Герцог вскинул руками и решительно тряхнул головой:
— А не все ли равно мне, что будут говорить в городе или где бы то ни было! Я так хочу, и это так будет!.. А тем, кто посмеет сказать что-нибудь против, я велю вырвать язык! Вот и все!.. Эрминия должна быть возвращена!..
— Генерал Ушаков приехал, ваша светлость! — доложил Иоганн, появляясь в дверях.
— А-а, вот! Хорошо, по крайней мере, что недолго заставляет себя ждать! Его-то мне и нужно. Позвать его сюда!
Ушаков вошел со спокойною учтивостью, не лишенною даже изящества, которым Андрей Иванович, впрочем, отличался всегда.
— Вот, — показал Бирон на итальянца Роджиери, — воспитатель той молодой девушки, которую вытащили тогда из огня.
Ушаков слегка поклонился.
— Я приказываю вам, — продолжал герцог, — чтобы завтра же молодая девушка была доставлена…
— Во дворец вашей светлости? — спросил Ушаков. Бирон недовольно фыркнул носом.
— Почему ко мне во дворец? Что за вздор!.. Ее надо доставить к ее воспитателю, доктору Роджиери!
— И это особенно будет удачно, ваша светлость, — подхватил Ушаков, — ведь молодая девушка, как известно, находится в летаргическом обмороке, и доктор Роджиери, вероятно, своими заботами воскресит ее, так что именно следует отправить ее к нему на излечение.
— Ну вот, вот так, на излечение! — повторил несколько раз Бирон, видимо, довольный этим соображением. — А скажите, пожалуйста, генерал, где этот поджигатель?
— Это — тот человек, ваша светлость, который был найден в подвале? Он допрошен в присутствии господина Иоганна!
— Этот человек в подвале никак не мог быть поджигателем! — вмешался в разговор Роджиери. — Во имя справедливости я должен засвидетельствовать, что в подвал запер его я гораздо раньше, чем случился пожар.
XXXVII. ПРОДОЛЖЕНИЕ ПРЕДЫДУЩЕЙ
— Вы изволите свидетельствовать, — сказал Ушаков итальянцу Роджиери, — что заперли этого человека в подвал задолго до пожара и что поэтому он не может быть поджигателем?.. А позвольте узнать, почему вы изволили запереть человека в подвал и какими законами руководствовались вы?
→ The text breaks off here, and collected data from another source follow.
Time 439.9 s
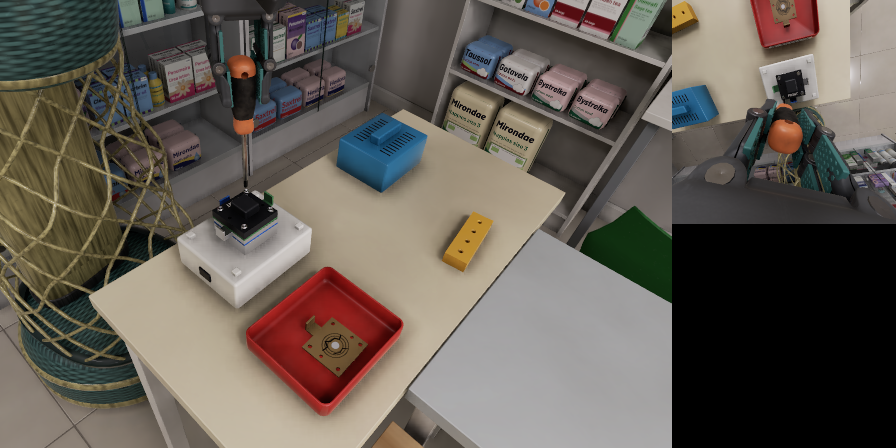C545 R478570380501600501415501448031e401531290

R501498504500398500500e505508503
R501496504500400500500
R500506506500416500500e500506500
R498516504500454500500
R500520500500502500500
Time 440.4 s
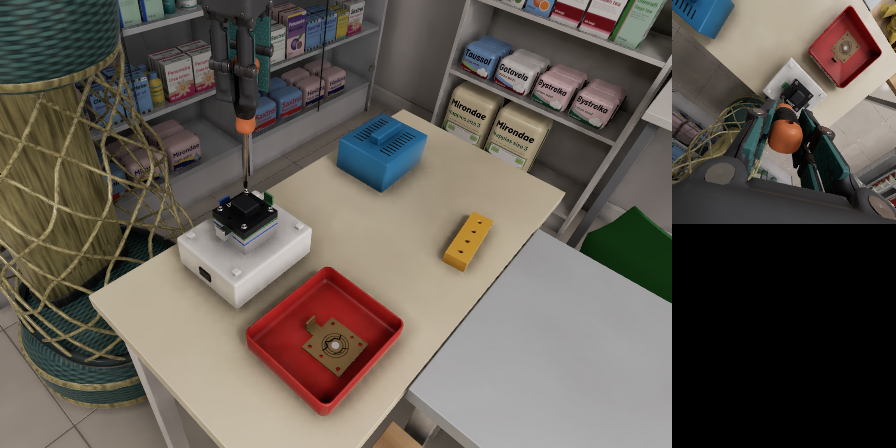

Ведь, насколько мне известно, ни в русском кодексе, ни в итальянском нет такой статьи, которая позволяла бы делать это?
Несмотря на столь резко поставленный вопрос,
Роджиери не смутился и только дольше остановил свой агатовый взгляд на лице генерал-аншефа.
— Я действовал, — нисколько не смущаясь, ответил он, — в пределах самозащиты.